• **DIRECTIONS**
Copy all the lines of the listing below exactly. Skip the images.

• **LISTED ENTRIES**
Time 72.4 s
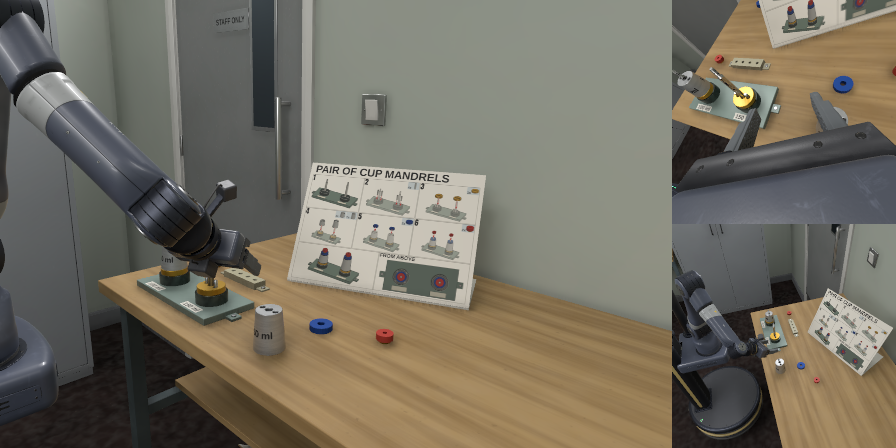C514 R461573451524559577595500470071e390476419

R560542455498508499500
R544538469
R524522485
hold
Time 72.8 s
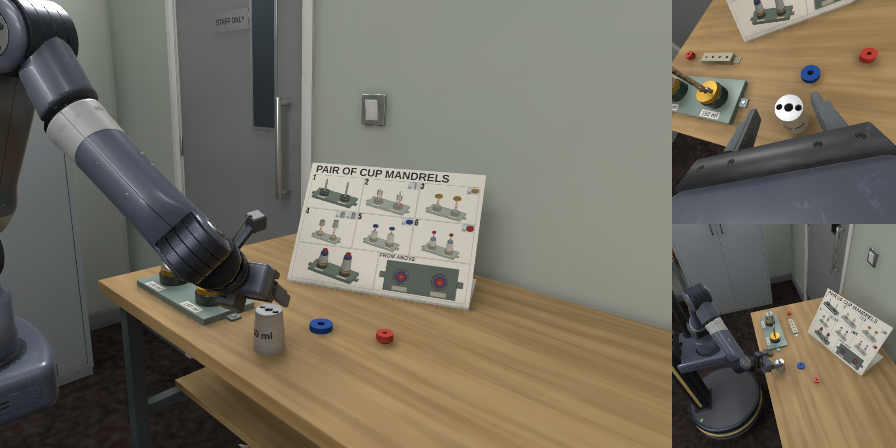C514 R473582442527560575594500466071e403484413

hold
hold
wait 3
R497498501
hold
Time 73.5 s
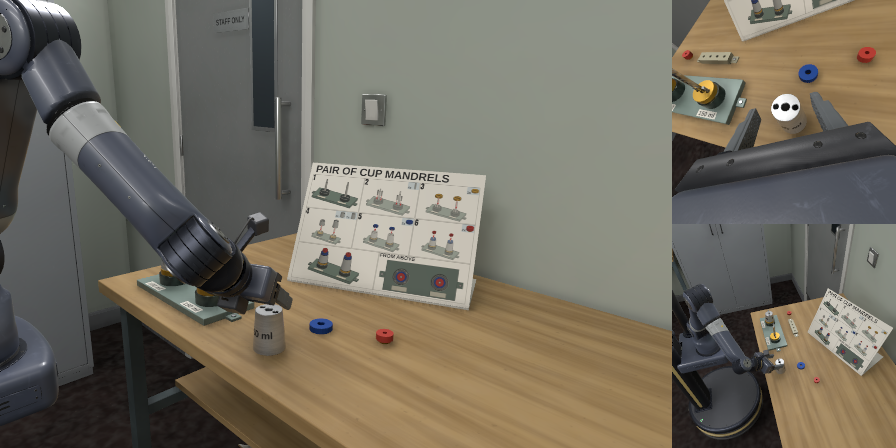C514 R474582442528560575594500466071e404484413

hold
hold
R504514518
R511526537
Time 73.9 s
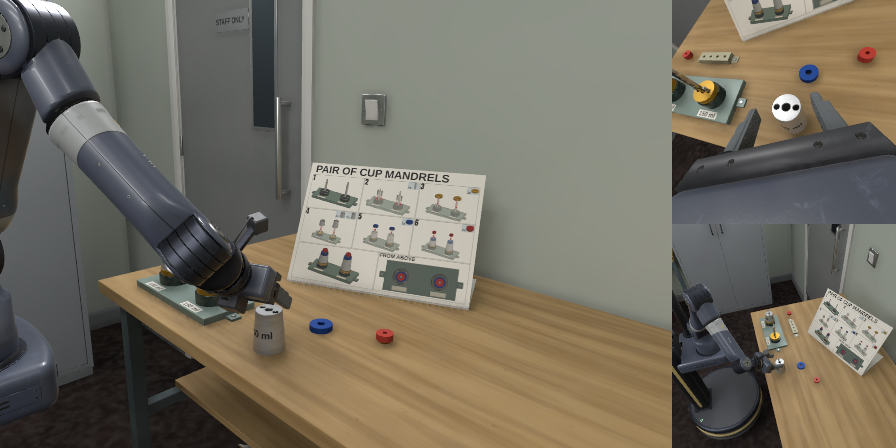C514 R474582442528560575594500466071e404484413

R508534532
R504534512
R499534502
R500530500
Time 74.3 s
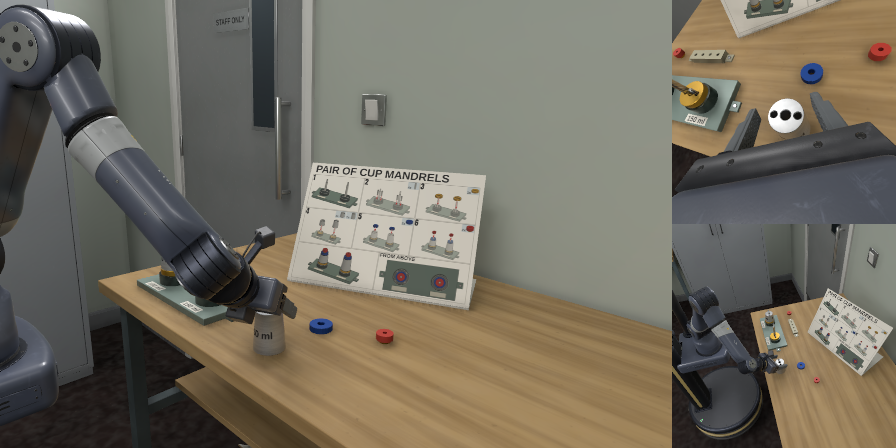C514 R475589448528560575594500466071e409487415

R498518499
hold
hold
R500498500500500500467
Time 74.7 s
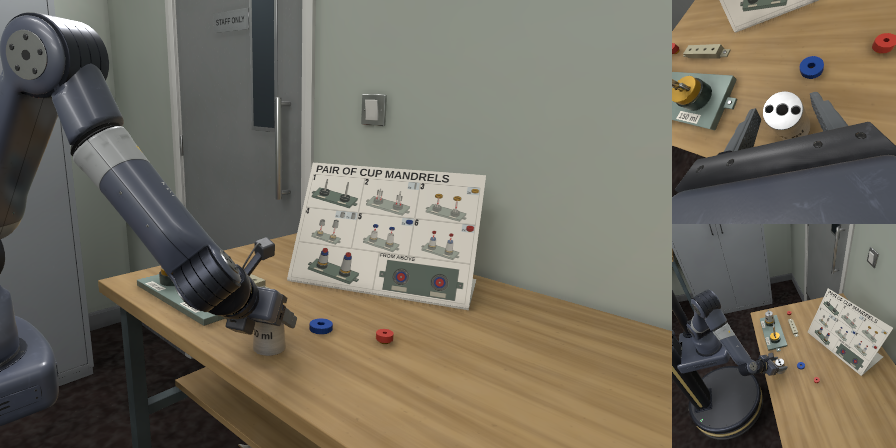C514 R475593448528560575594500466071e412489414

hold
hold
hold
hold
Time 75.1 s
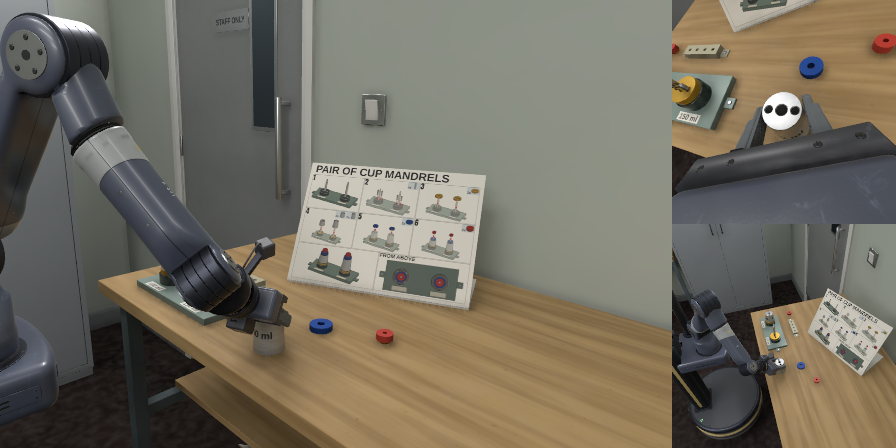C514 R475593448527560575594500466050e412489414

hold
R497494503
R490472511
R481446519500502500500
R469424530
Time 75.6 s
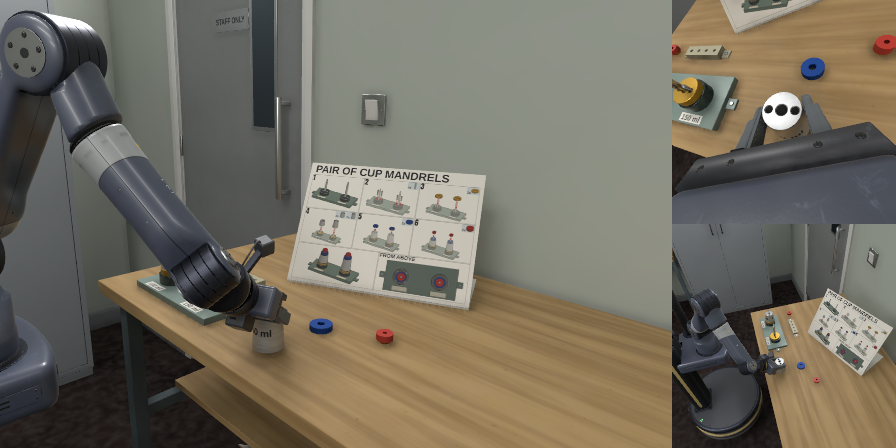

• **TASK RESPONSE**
Time 72.4 s
C514 R461573451524559577595500470071e390476419

R560542455498508499500
R544538469
R524522485
hold
Time 72.8 s
C514 R473582442527560575594500466071e403484413

hold
hold
wait 3
R497498501
hold
Time 73.5 s
C514 R474582442528560575594500466071e404484413

hold
hold
R504514518
R511526537
Time 73.9 s
C514 R474582442528560575594500466071e404484413

R508534532
R504534512
R499534502
R500530500
Time 74.3 s
C514 R475589448528560575594500466071e409487415

R498518499
hold
hold
R500498500500500500467
Time 74.7 s
C514 R475593448528560575594500466071e412489414

hold
hold
hold
hold
Time 75.1 s
C514 R475593448527560575594500466050e412489414

hold
R497494503
R490472511
R481446519500502500500
R469424530
Time 75.6 s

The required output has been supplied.